In answer to Mark’s question, the man indicated items arranged on a table lining the office’s back wall. Something heavy settled in Mark’s throat. No cold medicine that could be cooked up into more powerful drugs. Not even a six-pack of beer or a pack of cigarettes. The suspect was accused of swiping a half gallon of milk, a box of corn flakes and a carton of cherry toaster pastries. A teenager’s breakfast of champions. Arresting a hungry kid was the last thing he wanted to do, particularly so close to the annual gorgefest that was Thanksgiving, but unpleasant tasks sometimes were part of the job.

He turned to the store manager. “Thank you for your help. I will be taking Mr. Wilson back to the post for further questioning. I will be in touch.”

The trip would also include a breakfast stop at a fast-food restaurant, but Mark didn’t mention that to the manager, who would be complaining about special treatment. He’d questioned many things about his new faith that had helped him to turn his life around and then failed to keep his wife from leaving him, but the lesson he’d learned about feeding the hungry still seemed like a good idea.

Soon the suspect was Mirandized, cuffed and seated in the back of the patrol car, and they were headed west on the Interstate toward the post. Well, fidgeting in the backseat, anyway. How Blake had managed to do that with his hands cuffed, Mark wasn’t sure, but the boy’s wiggling had already caused the blanket that Mark had tucked around his shoulders to fall behind him.

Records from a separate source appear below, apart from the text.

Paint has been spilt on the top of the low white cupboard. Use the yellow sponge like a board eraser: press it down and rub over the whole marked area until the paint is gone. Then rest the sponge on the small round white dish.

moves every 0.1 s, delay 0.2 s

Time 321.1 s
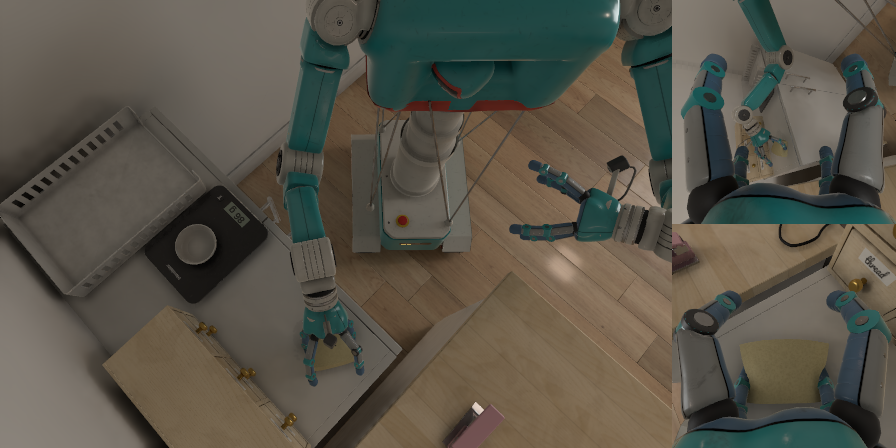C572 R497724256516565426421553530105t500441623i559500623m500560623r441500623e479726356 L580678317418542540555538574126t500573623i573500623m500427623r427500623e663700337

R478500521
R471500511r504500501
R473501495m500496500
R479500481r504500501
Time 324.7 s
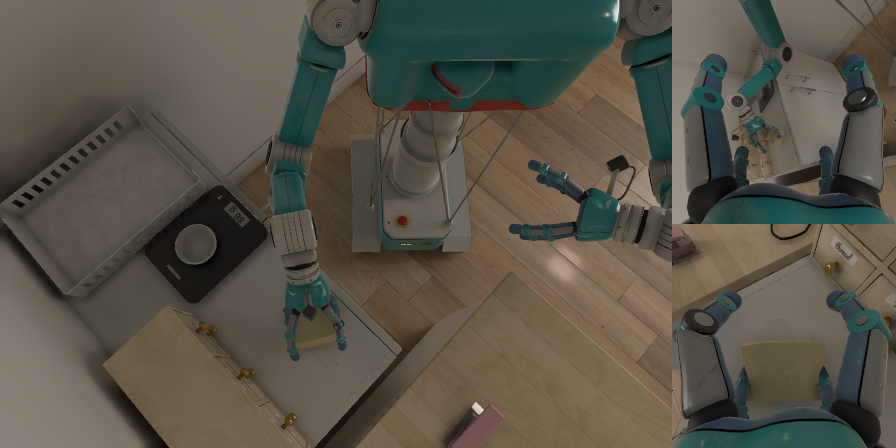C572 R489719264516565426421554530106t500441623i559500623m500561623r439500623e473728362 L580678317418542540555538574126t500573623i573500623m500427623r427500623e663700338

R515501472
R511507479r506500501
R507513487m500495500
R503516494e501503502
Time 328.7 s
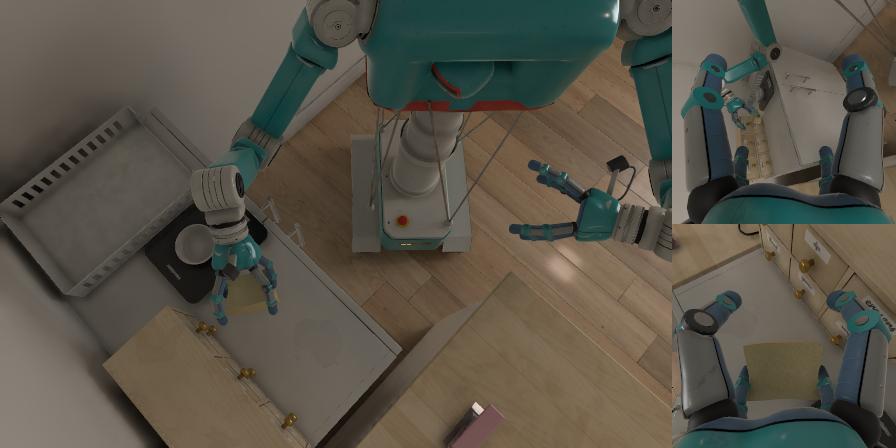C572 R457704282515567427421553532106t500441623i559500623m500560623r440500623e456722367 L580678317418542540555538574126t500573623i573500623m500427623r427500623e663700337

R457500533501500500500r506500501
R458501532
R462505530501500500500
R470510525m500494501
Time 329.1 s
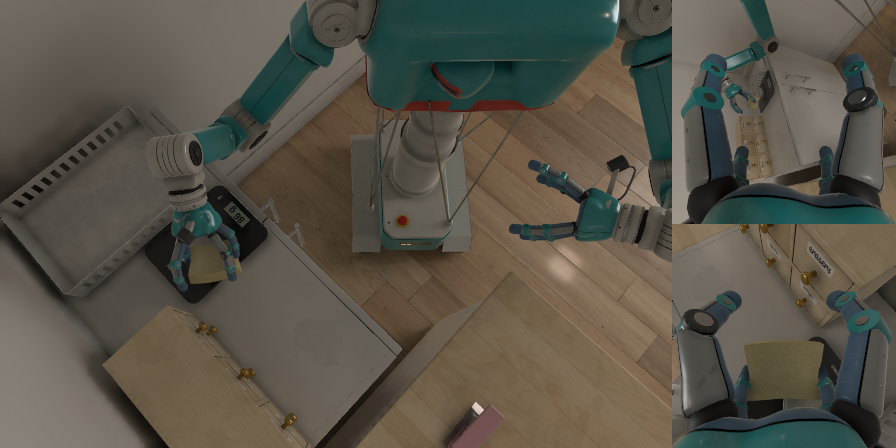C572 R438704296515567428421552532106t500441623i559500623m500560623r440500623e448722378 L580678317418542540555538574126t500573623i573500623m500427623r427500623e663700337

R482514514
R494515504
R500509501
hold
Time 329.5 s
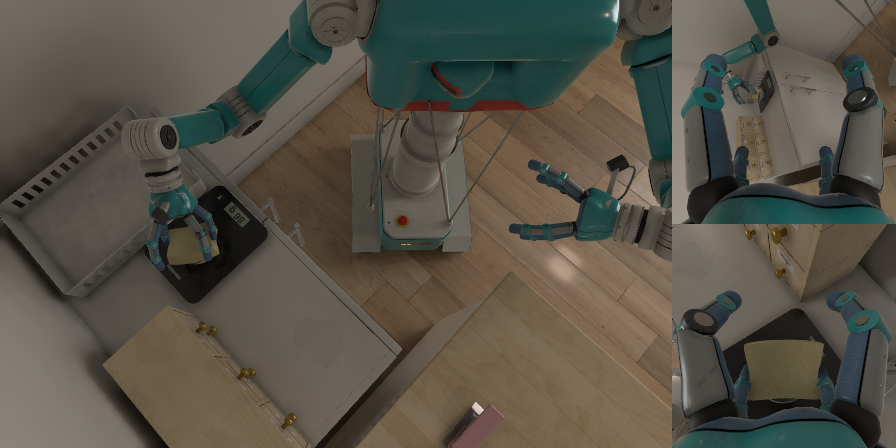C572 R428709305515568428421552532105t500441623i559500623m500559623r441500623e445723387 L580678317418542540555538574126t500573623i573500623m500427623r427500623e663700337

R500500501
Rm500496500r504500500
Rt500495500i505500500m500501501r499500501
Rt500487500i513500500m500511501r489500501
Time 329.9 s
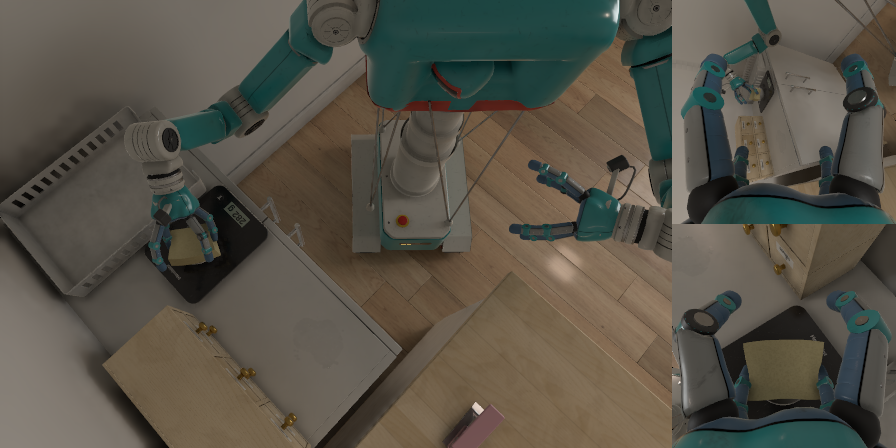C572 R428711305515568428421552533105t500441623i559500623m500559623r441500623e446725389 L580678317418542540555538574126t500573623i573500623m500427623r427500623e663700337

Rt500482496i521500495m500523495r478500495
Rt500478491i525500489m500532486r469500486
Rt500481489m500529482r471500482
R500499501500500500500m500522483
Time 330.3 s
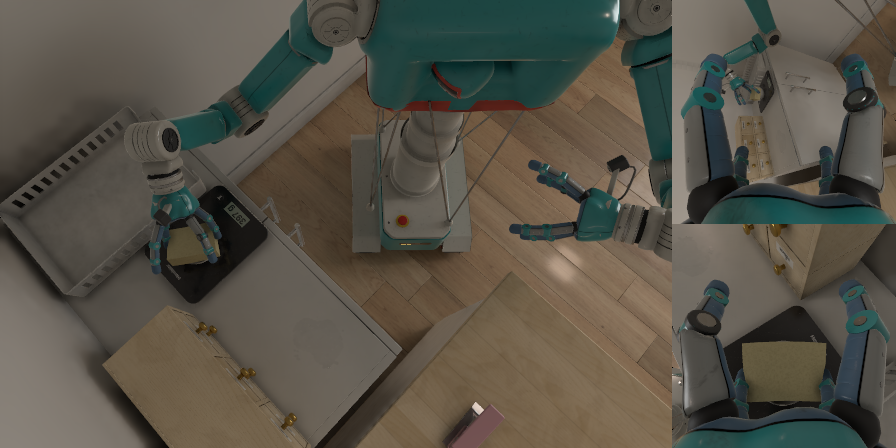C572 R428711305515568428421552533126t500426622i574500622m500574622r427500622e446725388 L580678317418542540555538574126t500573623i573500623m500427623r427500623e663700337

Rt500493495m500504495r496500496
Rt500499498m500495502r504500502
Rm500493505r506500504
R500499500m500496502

The only thing that stayed in place was the hat that Mark had returned to him.

“You’re just going to make the cuffs rub your wrists raw,” he pointed out.

“So?”

But the squirming stopped for about a minute, and then it resumed as if the boy couldn’t control it. Instead of mentioning it again, Mark took the Milford Road exit and headed south toward a shopping plaza with several fast-food restaurants nearby.